基於全域式光學同調斷層掃描術進行三維動態成像開發

Abstract

光學同調斷層掃描術(Opticalcoherence tomography; OCT) 因其微米級的解析度、高速的掃描速度和非侵入性等特性而廣為人知。本研究整合了260幀率的高速CCD相機以及95奈米頻寬的寬頻光源於Ce3+:YAG全域式光學同調斷層掃描系統(full-field OCT; FF-OCT)，從而在進行非侵入式掃描時達到0.8微米的橫向解析度及1微米的軸向解析度。利用先前開發的動態FF-OCT(DynamicFF-OCT; D-FF-OCT) 掃描模式，我們可以擷取到待測樣本的動態資訊，並具備3.8微秒的高時間解析度。再透過D-FF-OCT程式的分析產生兩種二維的動態影像結果:一為與標準差值相關的動態光學同調斷層掃描影像(D-FF-OCTimage)，二為與頻譜資訊相關的上色動態光學同調斷層掃描影像(Color-codedD-FF-OCTimage)。

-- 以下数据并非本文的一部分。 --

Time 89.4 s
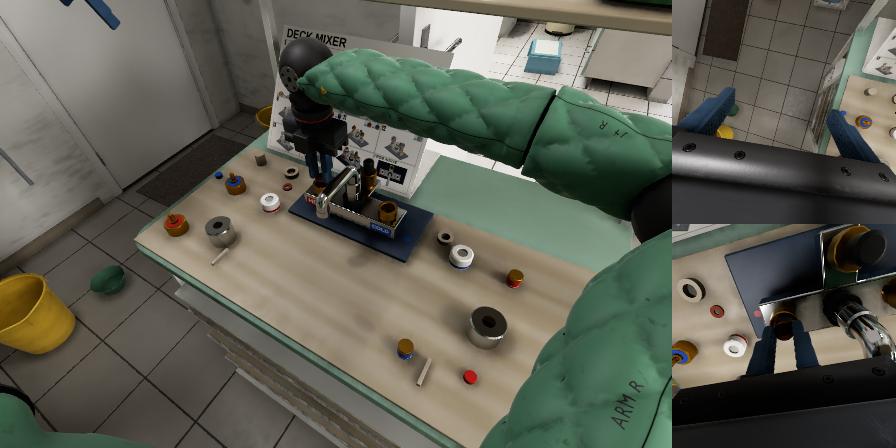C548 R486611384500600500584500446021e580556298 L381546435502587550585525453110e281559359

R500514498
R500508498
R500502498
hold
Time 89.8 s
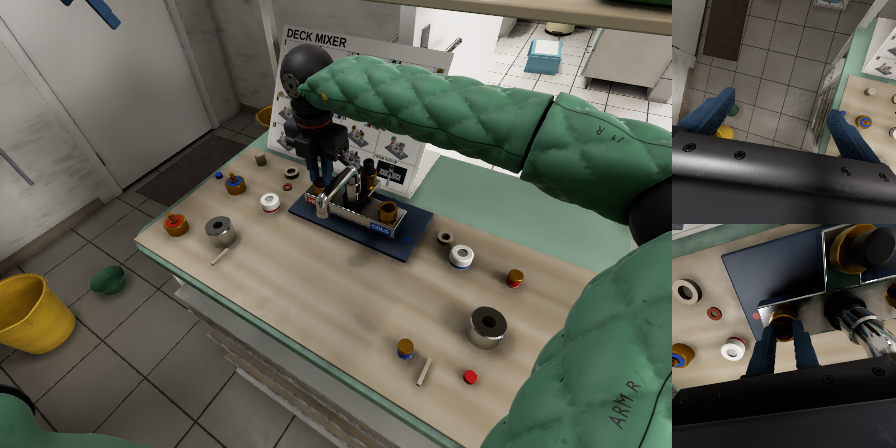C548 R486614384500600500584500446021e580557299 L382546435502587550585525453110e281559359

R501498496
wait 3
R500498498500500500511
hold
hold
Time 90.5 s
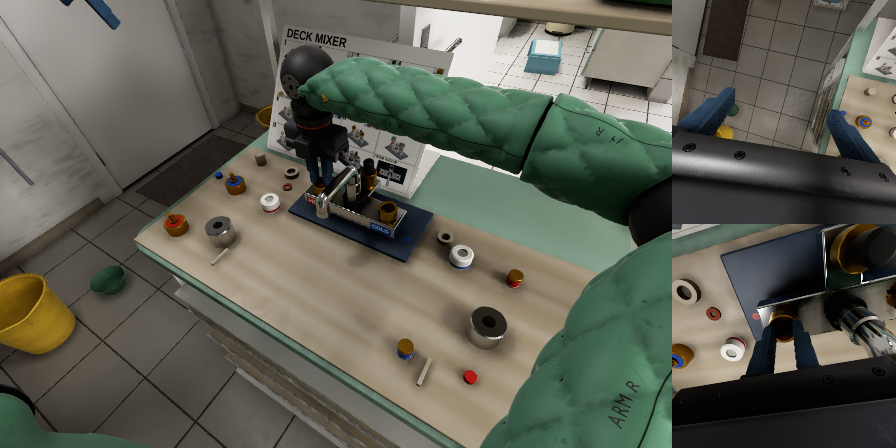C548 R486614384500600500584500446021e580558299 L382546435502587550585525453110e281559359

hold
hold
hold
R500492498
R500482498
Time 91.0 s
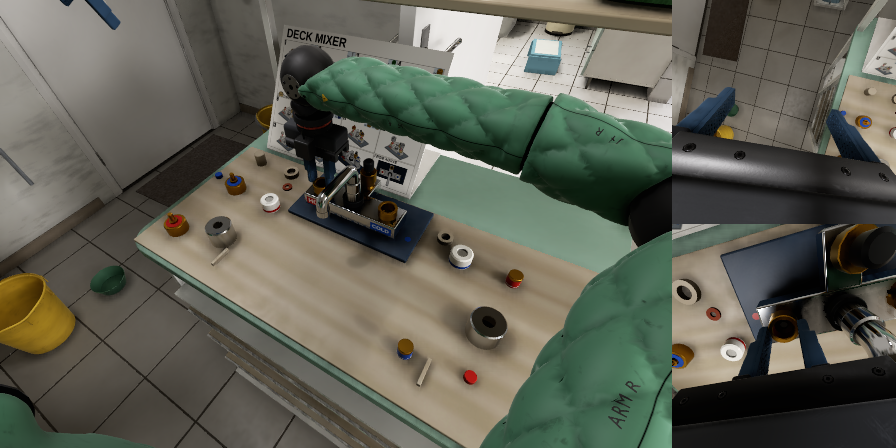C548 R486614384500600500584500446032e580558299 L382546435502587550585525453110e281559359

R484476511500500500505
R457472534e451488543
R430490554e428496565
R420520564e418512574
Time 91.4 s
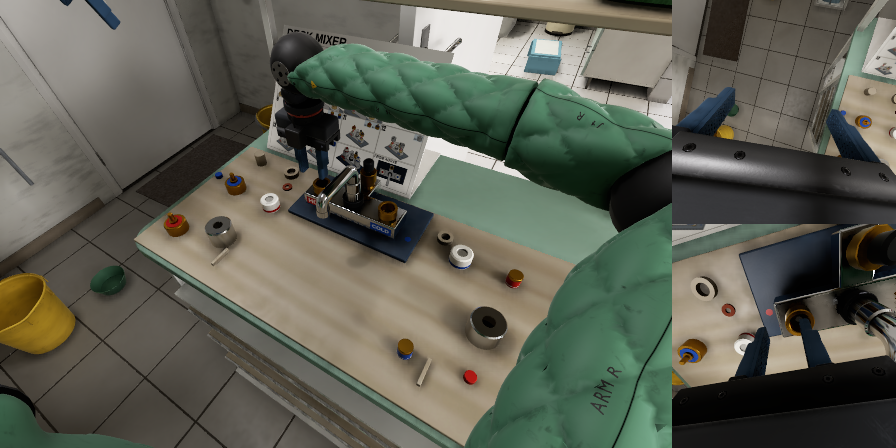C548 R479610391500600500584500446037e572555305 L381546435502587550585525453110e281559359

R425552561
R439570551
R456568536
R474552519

本研究進一步開發了三維D-FF-OCT成像的方法。在數據擷取方面，不同於二維D-FF-OCT 成像所使用的”固定深度掃描模式”(即動態FF-OCT掃描模式)，我們採用“極低速掃描模式＂讓PZT(Piezoelectrictransducer) 以每秒 0.05 微米的速度移動，使得在1微米樣本厚度內(相當於二維動態掃描模式所具有的面厚度)可擷取高達5200張的原始數據，達到如同”動態FF-OCT掃描模式”般的掃描效力。此外，對於使用慢速移動PZT所擷取到的三維動態成像原始數據，其不僅具有時間相關性，也具有些微的深度相關性。經本研究分析並設置適當的擷取參數後，三維動態分析結果不僅同樣可以呈現二維動態結果所得到的樣本動態資訊，更因其時間相關原始數據實際具有的面厚度，使得對時間資訊平均的同時也平均了空間資訊，從而提升了動態影像結果的信噪比。在程式分析方面，我們開發的三維動態分析程式不僅解決掃描三維動態原始資料的長時間問題，更具備處理大量三維原始資料的能力。此外，我們也進一步改善程式使其分析時間減半，並增強了最終上色動態影像的色彩對比度。

本研究使用人類角膜上皮細胞(Humancornealepithelial cells; HCECs) 作為三維D-FF-OCT 成像方法的測試樣本，並展示了其對細胞內細小結構（如染色質和TNT）的動態成像能力。此外，我們也呈現了從兔子口腔黏膜上皮細胞片獲得的橫平面(enface) 及縱平面(crosssection) 動態影像結果，說明三維D-FF-OCT成像方法能夠提供對於組織靜態(形態方面)和動態特性的全面了解。

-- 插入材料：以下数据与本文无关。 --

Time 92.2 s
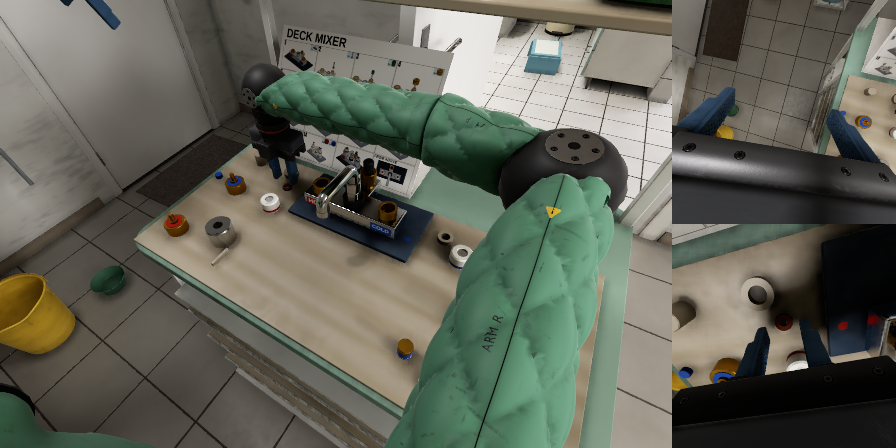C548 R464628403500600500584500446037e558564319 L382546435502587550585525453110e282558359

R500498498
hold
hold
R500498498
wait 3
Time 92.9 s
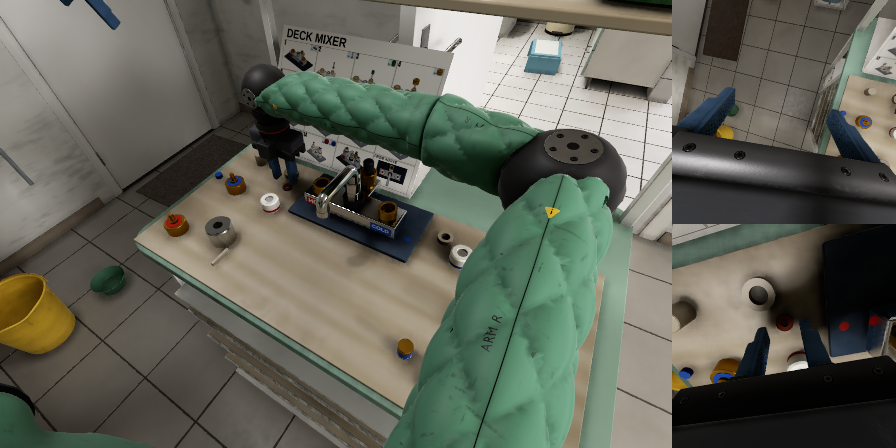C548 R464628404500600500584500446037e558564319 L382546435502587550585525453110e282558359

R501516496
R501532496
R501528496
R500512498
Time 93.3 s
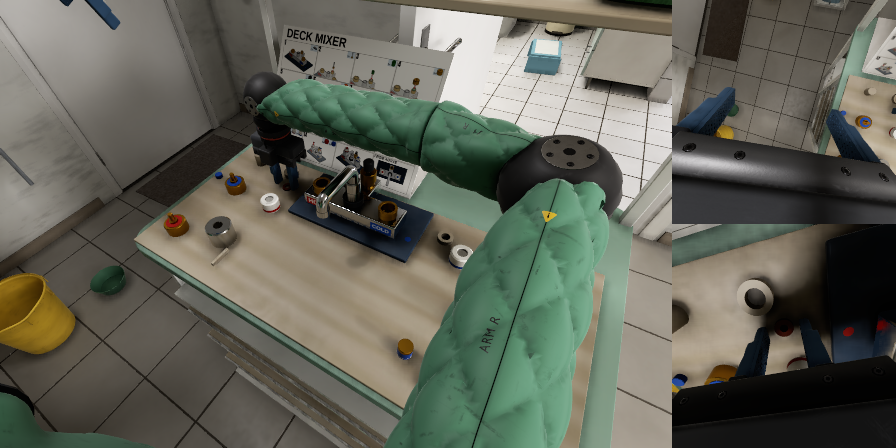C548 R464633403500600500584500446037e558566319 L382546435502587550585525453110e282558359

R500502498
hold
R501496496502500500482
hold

Optical coherence tomography (OCT) has garnered acclaim for its micrometer resolution, high scanning speed, and non-invasive examination. This study harnesses a Ce³⁺:YAG full-field OCT (FF-OCT) system, integrating a high-frame-rate CCD sensor of 260 fps and broadband light of 95-nm spectrum bandwidth, to achieve non-invasive imaging with lateral and axial resolutions of 0.8 μm and 1 μm, respectively. Utilizing the 2D D-FF-OCT scanning mode, we capture time-dependent raw data with a temporal resolution of 3.8 ms, producing D-FF-OCT and color-coded D-FF-OCT images corresponding to standard deviation (STD) values and spectrum performance.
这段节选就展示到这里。